Acıbadem Eskişehir Hastanesi Kadın Hastalıkları ve Doğum Uzmanı Dr. Ramazan Bayırlı, Human Papilomavirus Enfeksiyonunun (HPV), rahim ağzı kanserine neden olduğunu söyledi.
HPV enfeksiyonunun kesin tedavisi olmayan bir hastalık olarak kabul edildiğine dikkat çeken Kadın Hastalıkları ve Doğum Uzmanı Dr. Ramazan Bayırlı, bağışıklık sisteminin hücreden atamadığı virüsün, bir ömür boyu normal vücut hücrelerinde uyur şekilde kaldığını söyledi.
Her yıl ABD’de ortalama 500 bin kadının, genital siğil nedeniyle doktora başvurduğuna dikkat çeken Bayırlı, “Genital bölge ve mukozalarda enfeksiyon yaparak siğil şeklinde kitlelerin oluşumuna neden olan HPV enfeksiyonu, vücutta hücreler içine yerleşiyor. Rahim ağzı kanseri kadın genital kanserleri içerisinde ikinci sıklıkta görülüyor. Rahim ağzı kanserlerinin yüzde 99,7’si HPV virüsü nedeniyle oluşuyor. Genital enfeksiyonlar arasında da HPV’nin rolü giderek artıyor. HPV, ABD’de cinsel ilişki ile bulaşan hastalıklar arasında ilk sırada yer alıyor. HPV enfeksiyonunun cinsel yolla bulaşan hastalıklar grubunda yer alıyor. Özellikle çok sayıda cinsel eşi olan bireyler ve bu bireylerin eşlerinde HPV yaygın olarak görülüyor. Enfeksiyon, cinsel ilişki esnasındaki temas ile bulaşıyor, erkeğin kondom kullanması ise bulaşma riskini azaltsa da sıfıra indirmiyor” dedi.
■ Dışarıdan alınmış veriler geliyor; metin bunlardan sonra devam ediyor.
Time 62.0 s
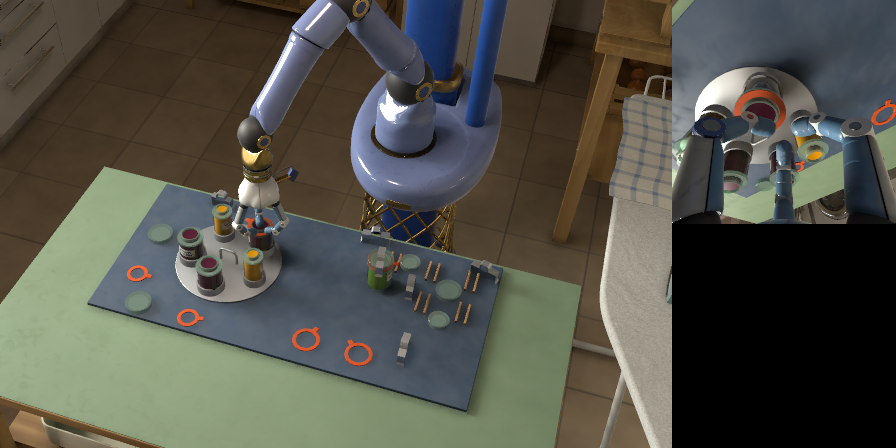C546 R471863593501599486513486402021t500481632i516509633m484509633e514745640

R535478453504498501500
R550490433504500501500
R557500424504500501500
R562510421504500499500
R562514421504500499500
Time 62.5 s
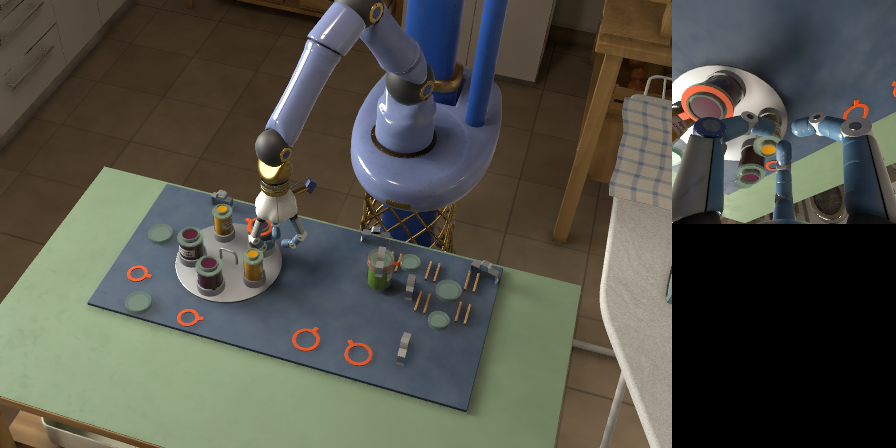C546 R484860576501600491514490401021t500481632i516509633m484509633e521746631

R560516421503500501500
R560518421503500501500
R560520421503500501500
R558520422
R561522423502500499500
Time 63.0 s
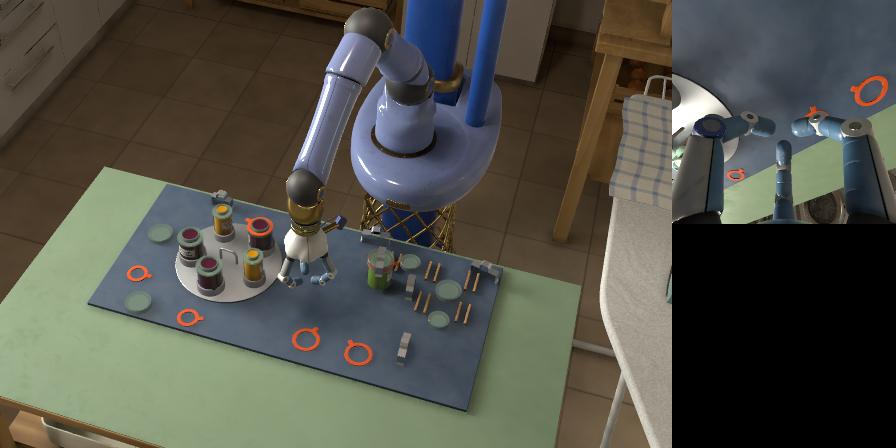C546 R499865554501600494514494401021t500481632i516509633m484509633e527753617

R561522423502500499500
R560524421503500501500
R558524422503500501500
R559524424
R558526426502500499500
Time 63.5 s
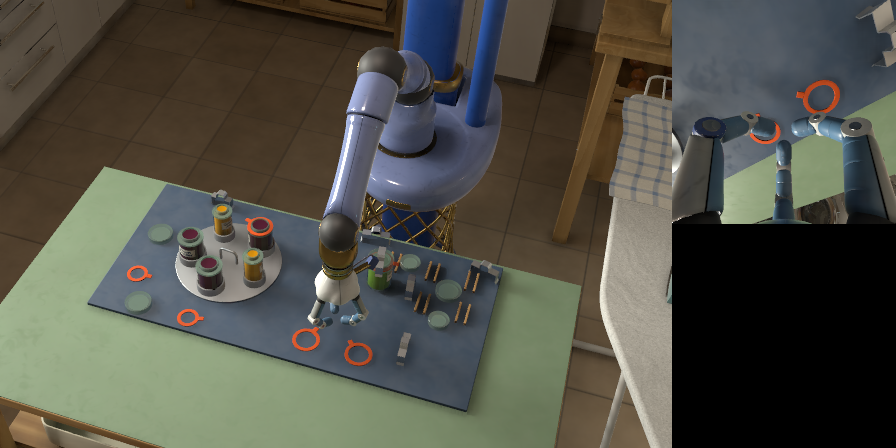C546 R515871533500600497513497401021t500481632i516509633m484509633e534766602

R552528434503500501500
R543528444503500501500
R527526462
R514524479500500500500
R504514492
“ERKEKLERDE BELİRTİ GÖSTERMEYEBİLİR”
HPV bulaştıktan sonra genital bölgede veya anüs etrafında sayıları ve büyüklükleri değişken siğillerin oluştuğunu söyleyen Ramazan Bayırlı, “Enfeksiyon, özellikle erkeklerde tümüyle belirtisiz seyredebiliyor. Kadınlarda bazı durumlarda karnabahar görünümlü dev kitlelere de rastlanabiliyor. Ağız yoluyla yapılan cinsel temaslar sonucunda ağız mukozasında da lezyonlar ortaya çıkabiliyor. Kadınlarda bu enfeksiyon ancak Papsmear incelemesinde anlaşılabilir” şeklinde konuştu.
“LAZER VEYA CERRAHİ UYGULAMA İLE TEDAVİ EDİLİYOR”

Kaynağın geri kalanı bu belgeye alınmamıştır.